之前我们已经了解了shuffle writer的详细过程，那么生成文件后会发生什么呢？以及它们是如何被读取呢？读取是内存的操作吗？这些问题也随之产生，那么今天我们将先来了解了shuffle reader的细枝末节。

在文章Spark Shuffle概述中我们已经知道，在ShuffleManager中不仅定义了getWriter来获取map writer的实现方式，同时还定义了getReader来获取读取shuffle文件的实现方式。

在Spark中调用有两个调用getReader的抽象类的重要实现，分别是ShuffledRDD和ShuffleRowRDD。前者是与RDD API交互，后面一个是DataSet Api的交互实现。在Spark 3.0后其核心已经变成了Spark SQL，所以我们重点从ShuffleRowRDD调用getReader开始讲起。

从ShuffleRowRDD开始

ShuffleRowRDD主要是被ShuffleExchangeExec调用。

这里简单介绍下ShuffleExchangeExec操作算子。ShuffleExchangeExec主要负责两件事：首先，准备ShuffleDependency，它根据父节点所需的分区方案对子节点的输出行进行分区。其次,添加一个ShuffleRowRDD并指定准备好的ShuffleDependency作为此RDD的依赖项。

1class ShuffledRowRDD(
2    var dependency: ShuffleDependency[Int, InternalRow, InternalRow],
3    metrics: Map[String, SQLMetric],
4    partitionSpecs: Array[ShufflePartitionSpec])
5  extends RDD[InternalRow](dependency.rdd.context,Nil)

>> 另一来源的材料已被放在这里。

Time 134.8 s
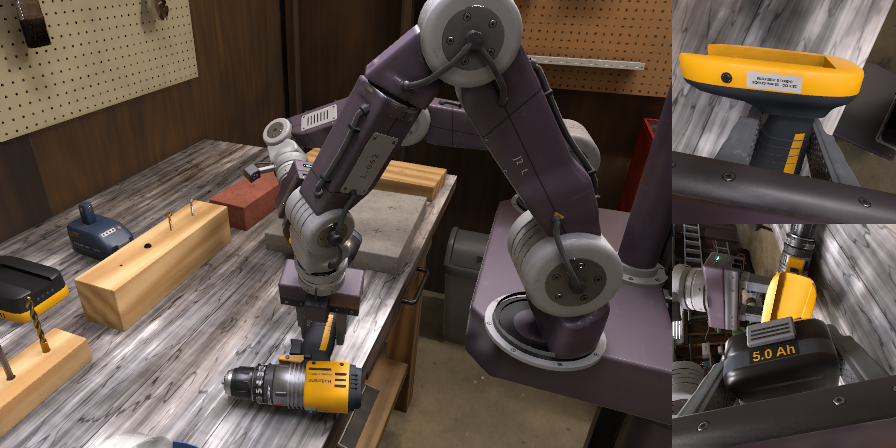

ShuffleRowRDD继承自RDD[InternalRow], 同时内部维护着三个参数，分别是dependency，metrics和partitionSpecs。dependency封装着shuffleId , shuffleHandle, numPartitions 可以基于其判断出shuffleWriter采用了哪种方式。partitionSpecs则定义了分区规范的类型。

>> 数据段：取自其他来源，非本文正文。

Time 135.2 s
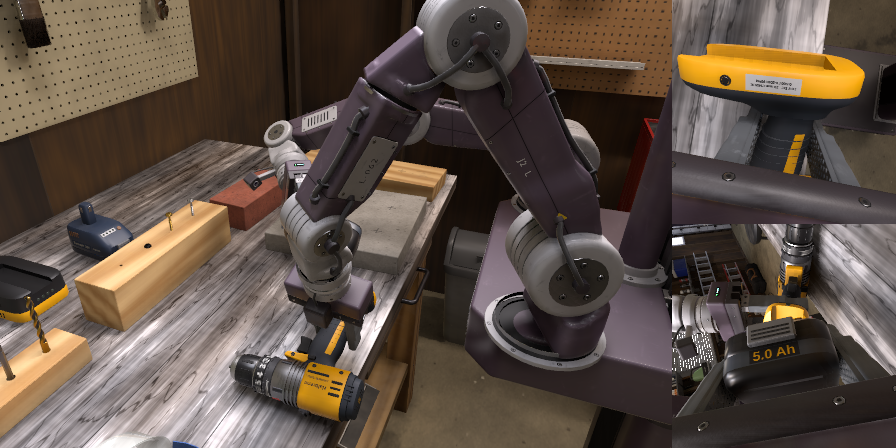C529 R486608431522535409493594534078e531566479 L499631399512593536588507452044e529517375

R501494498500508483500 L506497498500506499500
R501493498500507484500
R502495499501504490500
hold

目前在spark 3.2版本中partitionSpecs的实现类主要有以下四个：

CoalescedPartitionSpec分区用于coalesce shuffle partitions 逻辑规则
PartialReducerPartitionSpec参与了skew join 优化
PartialMapperPartitionSpec用于本地随机读取器
CoalescedMapperPartitionSpec用于优化本地随机读取器

不同类型的分区规范其实质是代表不同的随机读取的参数。我们都知道在Spark Shuffle中getReader仅有且唯一的一个实现方式, 即BlockStoreShuffleReader 的实现。但是不同的分区规范意味将给共享的reader器传递不同的参数，下面是ShuffleRowRDD中的简化代码：

 1// ShuffleRowRDD
 2override def compute(split: Partition, context: TaskContext): Iterator[InternalRow] = {
 3  val tempMetrics = context.taskMetrics().createTempShuffleReadMetrics()
 4  // `SQLShuffleReadMetricsReporter` will update its own metrics for SQL exchange operator,
 5  // as well as the `tempMetrics` for basic shuffle metrics.
 6  val sqlMetricsReporter = new SQLShuffleReadMetricsReporter(tempMetrics, metrics)
 7  val reader = split.asInstanceOf[ShuffledRowRDDPartition].spec match {
 8    // CoalescedPartitionSpec会读取map task为所有reducer所产生的shuffle file
 9    case CoalescedPartitionSpec(startReducerIndex, endReducerIndex, _) =>
10      SparkEnv.get.shuffleManager.getReader(
11        dependency.shuffleHandle,
12        startReducerIndex,
13        endReducerIndex,
14        context,
15        sqlMetricsReporter)
16   // PartialReducerPartitionSpec 读取map task为一个reducer产生的部分数据
17    case PartialReducerPartitionSpec(reducerIndex, startMapIndex, endMapIndex, _) =>
18      SparkEnv.get.shuffleManager.getReader(
19        dependency.shuffleHandle,
20        startMapIndex,
21        endMapIndex,
22        reducerIndex,
23        reducerIndex + 1,
24        context,
25        sqlMetricsReporter)
26   // PartialMapperPartitionSpec读取shuffle map文件的部分
27   case PartialMapperPartitionSpec(mapIndex, startReducerIndex, endReducerIndex) =>
28        SparkEnv.get.shuffleManager.getReader(
29          dependency.shuffleHandle,
30          mapIndex,
31          mapIndex + 1,
32          startReducerIndex,
33          endReducerIndex,
34          context,
35          sqlMetricsReporter)
36...
37    reader.read().asInstanceOf[Iterator[Product2[Int, InternalRow]]].map(_._2)
38  }

CoalescedPartitionSpec(startReducerIndex, endReducerIndex) 分区规范主要是读取map task为所有reducer所产生的shuffle file；PartialReducerPartitionSpec(startMap-Index, endMapIndex,reducerIndex, reducerIndex + 1) 可以看出每次读取只会为一个reducer读取部分数据。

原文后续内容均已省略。